Portage, Michigan; United States;
- Frequency: 1560 kHz
- Branding: The Touch

Programming
- Format: Defunct (was urban adult contemporary)
- Affiliations: The Touch

Ownership
- Owner: Midwest Communications
- Sister stations: WKZO, WNWN, WQLR, WVFM, WZOX

History
- First air date: July 25, 1966
- Last air date: January 5, 2021
- Former call signs: WTPS (1966–1973) WBUK (1973–1985) WHEZ (1985–1995) WNWN (1995–2019) WTOU (2019–2020) WQLR (2020–2021)
- Call sign meaning: W TOUch

Technical information
- Facility ID: 67767
- Class: D
- Power: 4,100 watts day
- Translator: 95.5 W238AL (Portage)

= WTOU (1560 AM) =

Radio station in Portage–Kalamazoo, Michigan

WTOU (1560 AM) was the call sign assigned from 2019 until 2020, and the last call sign used on the air, by a radio station licensed to Portage, Michigan. It last broadcast an urban adult contemporary format, provided by ABC Radio Networks (The Touch, or "Today's R&B and Old School"). Owned by Midwest Communications, the station served the greater Kalamazoo, Michigan area. The station was assigned the call letters WQLR by the Federal Communications Commission on December 18, 2020, but its license was deleted without any broadcasts being made under the WQLR call letters.

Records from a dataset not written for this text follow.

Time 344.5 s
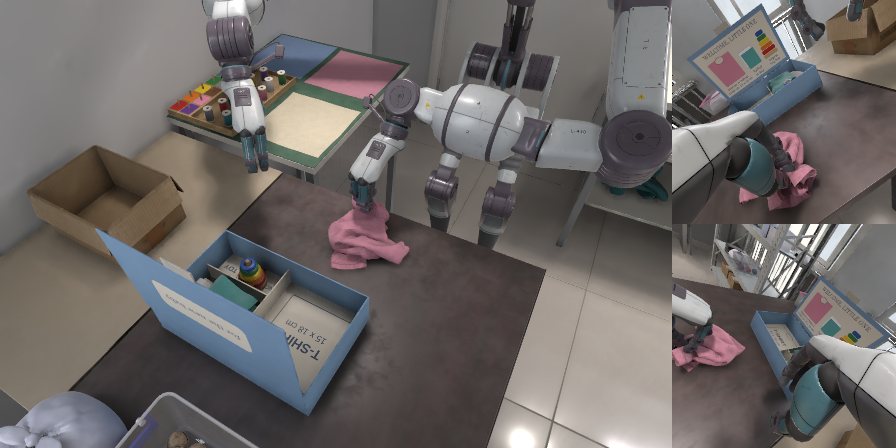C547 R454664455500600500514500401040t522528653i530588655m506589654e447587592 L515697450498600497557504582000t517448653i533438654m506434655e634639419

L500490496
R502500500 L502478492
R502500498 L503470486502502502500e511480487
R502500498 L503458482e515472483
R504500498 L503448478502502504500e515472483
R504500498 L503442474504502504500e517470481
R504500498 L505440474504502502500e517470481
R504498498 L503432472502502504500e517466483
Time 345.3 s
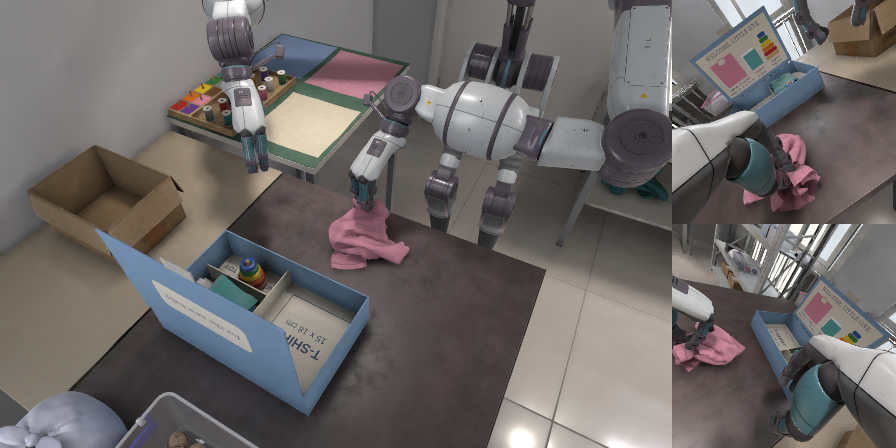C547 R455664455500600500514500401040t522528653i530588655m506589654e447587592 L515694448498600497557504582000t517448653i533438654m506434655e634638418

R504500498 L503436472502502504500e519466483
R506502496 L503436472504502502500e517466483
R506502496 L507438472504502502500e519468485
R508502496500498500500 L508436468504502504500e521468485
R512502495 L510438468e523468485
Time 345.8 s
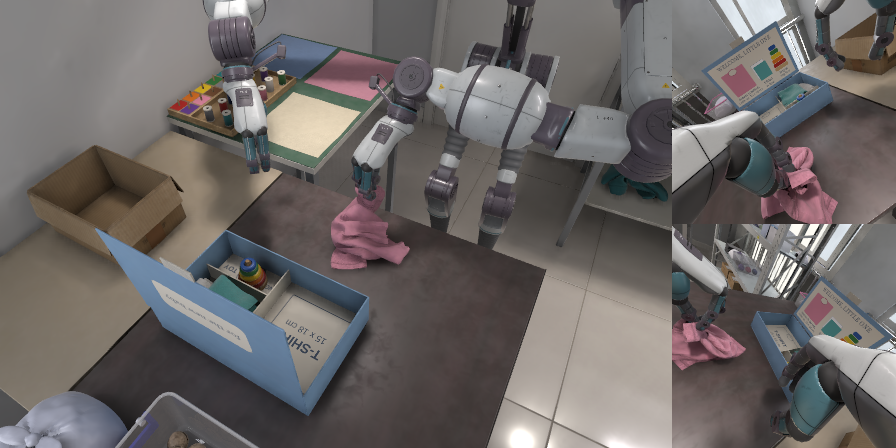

WTOU was also heard in Portage/Kalamazoo on FM translator 95.5 W238AL. Because the station was only licensed for daytime operation, the translator allowed "The Touch" programming to continue after WTOU signed off for the night. This translator was formerly used to relay country sister station WNWN-FM based in Battle Creek, but when another sister station, 96.5 WFAT, was switched to country music as WYZO, W238AL changed its programming source from WNWN-FM to the then-WNWN. W238AL was the third FM translator in Michigan to relay an AM station, after stations in Big Rapids and Charlevoix/Petoskey.

==History==
The station had a Top 40 format as WTPS in the 1960s, a country station as WBUK in the 1970s and 1980s (except for a brief period as an oldies station in 1981-1982), and a beautiful music station as WHEZ.

On September 12, 2019, sister station 930 AM WTOU (now WFAT) in Battle Creek and FM translator W274AQ broke away from the simulcast and flipped to classic hits.

On December 18, 2020, WTOU swapped call signs with AM 1660 WQLR, and signed off forever after playing the national anthem of the United States of America by Whitney Houston and The Florida Orchestra. AM 1560's license was then surrendered and cancelled on January 5, 2021. Translator W238AL then began simulcasting 1660 AM, with that station now holding the WTOU callsign.